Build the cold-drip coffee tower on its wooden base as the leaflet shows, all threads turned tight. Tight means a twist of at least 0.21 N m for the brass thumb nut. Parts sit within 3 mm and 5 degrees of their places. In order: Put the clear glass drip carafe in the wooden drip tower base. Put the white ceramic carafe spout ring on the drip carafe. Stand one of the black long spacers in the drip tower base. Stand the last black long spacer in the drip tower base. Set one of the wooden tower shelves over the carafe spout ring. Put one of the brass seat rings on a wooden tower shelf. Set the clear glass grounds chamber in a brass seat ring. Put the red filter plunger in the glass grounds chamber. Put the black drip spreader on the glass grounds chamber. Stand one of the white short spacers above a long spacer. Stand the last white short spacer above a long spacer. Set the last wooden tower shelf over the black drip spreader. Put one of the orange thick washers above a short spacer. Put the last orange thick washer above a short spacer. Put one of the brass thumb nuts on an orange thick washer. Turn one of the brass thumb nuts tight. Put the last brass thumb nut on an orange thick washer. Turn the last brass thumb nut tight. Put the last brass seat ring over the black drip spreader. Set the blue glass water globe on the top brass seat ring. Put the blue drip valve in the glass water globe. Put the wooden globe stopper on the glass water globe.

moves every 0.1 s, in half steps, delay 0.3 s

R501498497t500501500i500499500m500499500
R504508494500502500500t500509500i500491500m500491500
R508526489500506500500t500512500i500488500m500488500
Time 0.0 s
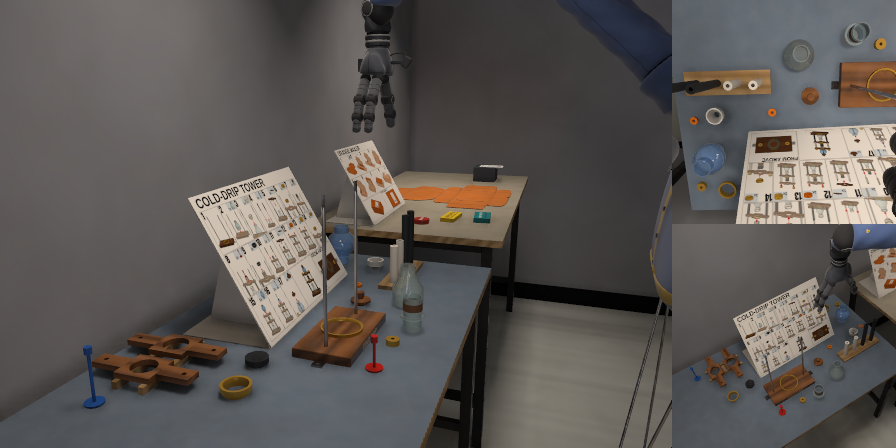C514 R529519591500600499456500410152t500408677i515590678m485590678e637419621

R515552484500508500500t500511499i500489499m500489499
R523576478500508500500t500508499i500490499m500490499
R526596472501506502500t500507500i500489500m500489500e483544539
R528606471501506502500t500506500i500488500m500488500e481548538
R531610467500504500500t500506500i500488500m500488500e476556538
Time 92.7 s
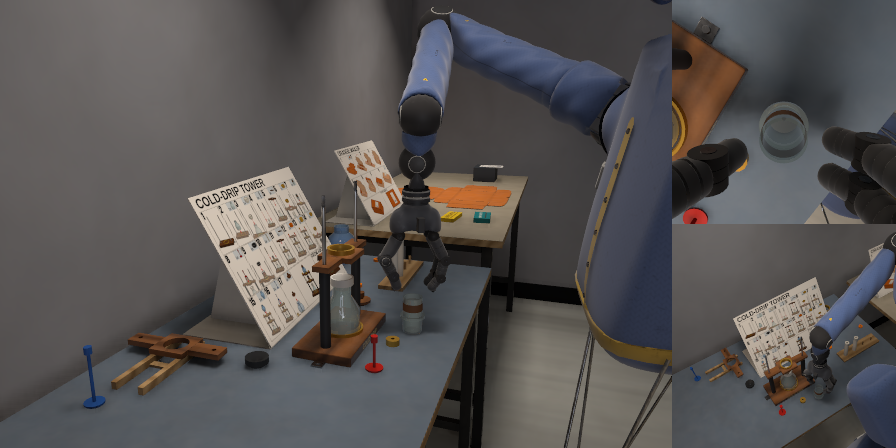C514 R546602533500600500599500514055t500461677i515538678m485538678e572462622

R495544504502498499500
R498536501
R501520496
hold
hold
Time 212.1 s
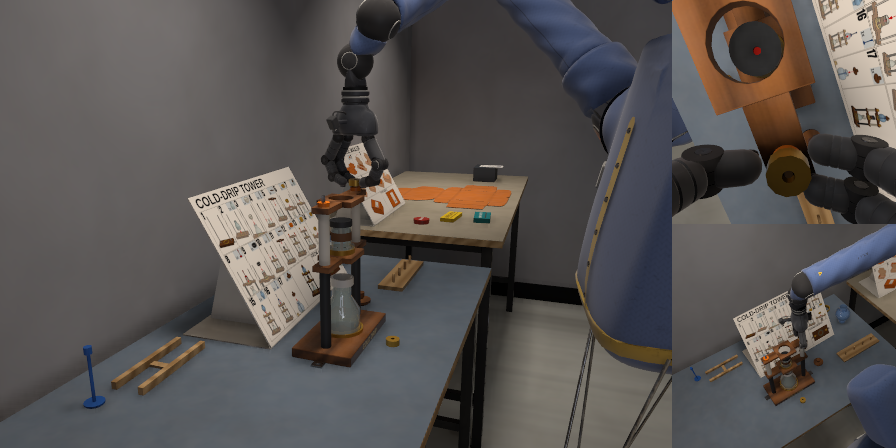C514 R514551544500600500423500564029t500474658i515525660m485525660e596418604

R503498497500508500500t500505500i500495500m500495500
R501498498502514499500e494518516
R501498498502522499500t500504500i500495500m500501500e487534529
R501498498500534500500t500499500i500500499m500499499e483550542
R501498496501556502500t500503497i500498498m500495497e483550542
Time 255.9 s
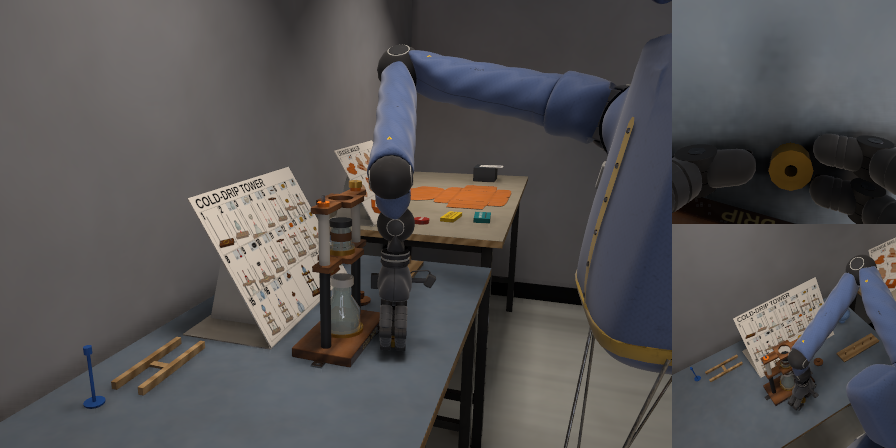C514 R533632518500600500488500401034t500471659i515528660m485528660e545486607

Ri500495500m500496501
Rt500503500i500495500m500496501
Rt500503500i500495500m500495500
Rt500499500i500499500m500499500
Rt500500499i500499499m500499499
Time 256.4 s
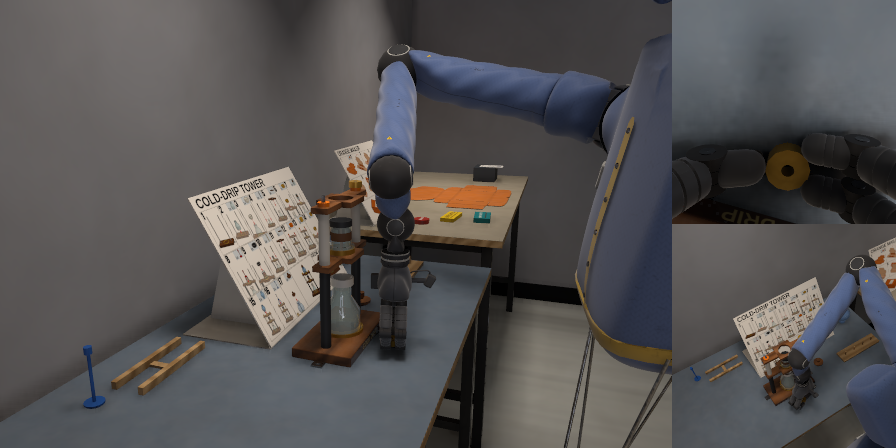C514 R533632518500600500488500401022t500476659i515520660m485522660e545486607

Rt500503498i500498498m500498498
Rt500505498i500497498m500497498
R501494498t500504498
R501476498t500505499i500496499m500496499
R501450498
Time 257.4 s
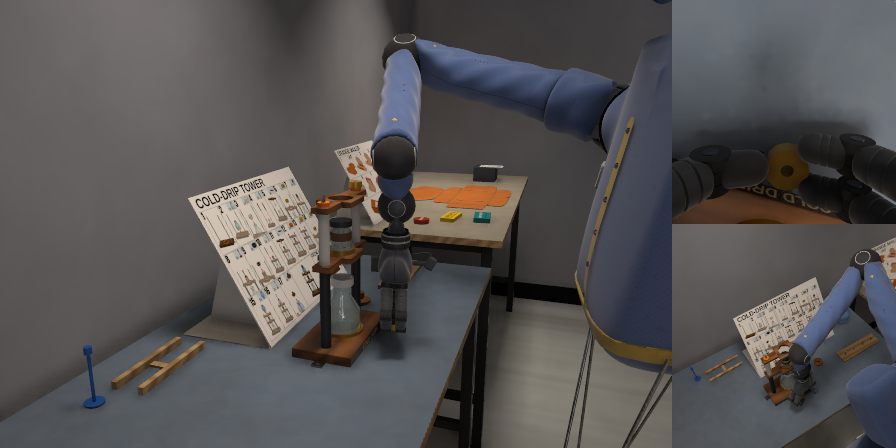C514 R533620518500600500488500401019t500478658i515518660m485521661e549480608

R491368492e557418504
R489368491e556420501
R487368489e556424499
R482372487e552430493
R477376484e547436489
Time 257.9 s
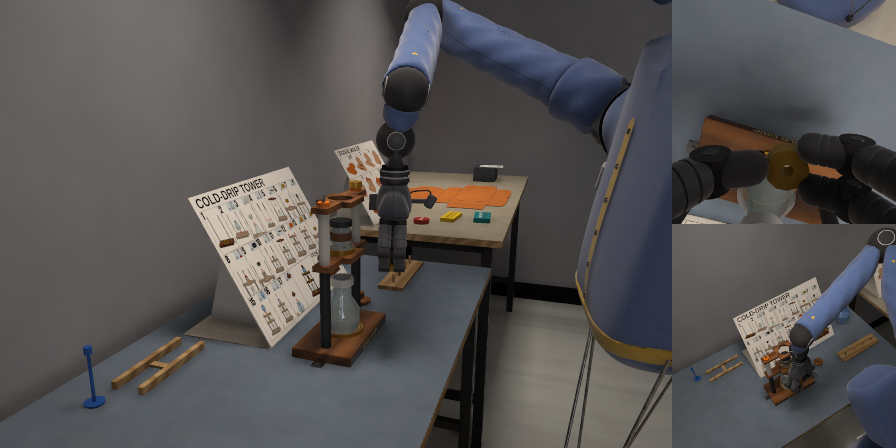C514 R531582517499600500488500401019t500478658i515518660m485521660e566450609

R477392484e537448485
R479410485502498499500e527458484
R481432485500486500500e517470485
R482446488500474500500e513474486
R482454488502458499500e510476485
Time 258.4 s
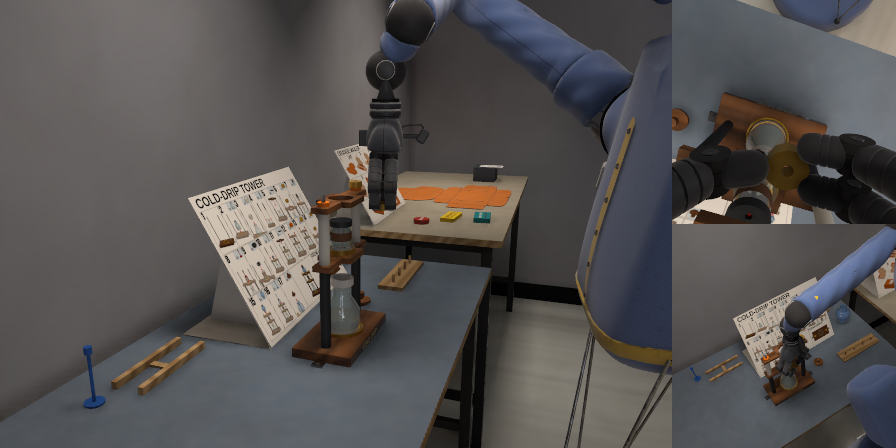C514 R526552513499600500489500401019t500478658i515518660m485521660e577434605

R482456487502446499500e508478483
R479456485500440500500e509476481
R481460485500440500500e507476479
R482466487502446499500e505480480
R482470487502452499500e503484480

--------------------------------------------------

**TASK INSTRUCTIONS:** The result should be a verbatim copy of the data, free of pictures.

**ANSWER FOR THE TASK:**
Build the cold-drip coffee tower on its wooden base as the leaflet shows, all threads turned tight. Tight means a twist of at least 0.21 N m for the brass thumb nut. Parts sit within 3 mm and 5 degrees of their places. In order: Put the clear glass drip carafe in the wooden drip tower base. Put the white ceramic carafe spout ring on the drip carafe. Stand one of the black long spacers in the drip tower base. Stand the last black long spacer in the drip tower base. Set one of the wooden tower shelves over the carafe spout ring. Put one of the brass seat rings on a wooden tower shelf. Set the clear glass grounds chamber in a brass seat ring. Put the red filter plunger in the glass grounds chamber. Put the black drip spreader on the glass grounds chamber. Stand one of the white short spacers above a long spacer. Stand the last white short spacer above a long spacer. Set the last wooden tower shelf over the black drip spreader. Put one of the orange thick washers above a short spacer. Put the last orange thick washer above a short spacer. Put one of the brass thumb nuts on an orange thick washer. Turn one of the brass thumb nuts tight. Put the last brass thumb nut on an orange thick washer. Turn the last brass thumb nut tight. Put the last brass seat ring over the black drip spreader. Set the blue glass water globe on the top brass seat ring. Put the blue drip valve in the glass water globe. Put the wooden globe stopper on the glass water globe.

moves every 0.1 s, in half steps, delay 0.3 s

R501498497t500501500i500499500m500499500
R504508494500502500500t500509500i500491500m500491500
R508526489500506500500t500512500i500488500m500488500
Time 0.0 s
C514 R529519591500600499456500410152t500408677i515590678m485590678e637419621

R515552484500508500500t500511499i500489499m500489499
R523576478500508500500t500508499i500490499m500490499
R526596472501506502500t500507500i500489500m500489500e483544539
R528606471501506502500t500506500i500488500m500488500e481548538
R531610467500504500500t500506500i500488500m500488500e476556538
Time 92.7 s
C514 R546602533500600500599500514055t500461677i515538678m485538678e572462622

R495544504502498499500
R498536501
R501520496
hold
hold
Time 212.1 s
C514 R514551544500600500423500564029t500474658i515525660m485525660e596418604

R503498497500508500500t500505500i500495500m500495500
R501498498502514499500e494518516
R501498498502522499500t500504500i500495500m500501500e487534529
R501498498500534500500t500499500i500500499m500499499e483550542
R501498496501556502500t500503497i500498498m500495497e483550542
Time 255.9 s
C514 R533632518500600500488500401034t500471659i515528660m485528660e545486607

Ri500495500m500496501
Rt500503500i500495500m500496501
Rt500503500i500495500m500495500
Rt500499500i500499500m500499500
Rt500500499i500499499m500499499
Time 256.4 s
C514 R533632518500600500488500401022t500476659i515520660m485522660e545486607

Rt500503498i500498498m500498498
Rt500505498i500497498m500497498
R501494498t500504498
R501476498t500505499i500496499m500496499
R501450498
Time 257.4 s
C514 R533620518500600500488500401019t500478658i515518660m485521661e549480608

R491368492e557418504
R489368491e556420501
R487368489e556424499
R482372487e552430493
R477376484e547436489
Time 257.9 s
C514 R531582517499600500488500401019t500478658i515518660m485521660e566450609

R477392484e537448485
R479410485502498499500e527458484
R481432485500486500500e517470485
R482446488500474500500e513474486
R482454488502458499500e510476485
Time 258.4 s
C514 R526552513499600500489500401019t500478658i515518660m485521660e577434605

R482456487502446499500e508478483
R479456485500440500500e509476481
R481460485500440500500e507476479
R482466487502446499500e505480480
R482470487502452499500e503484480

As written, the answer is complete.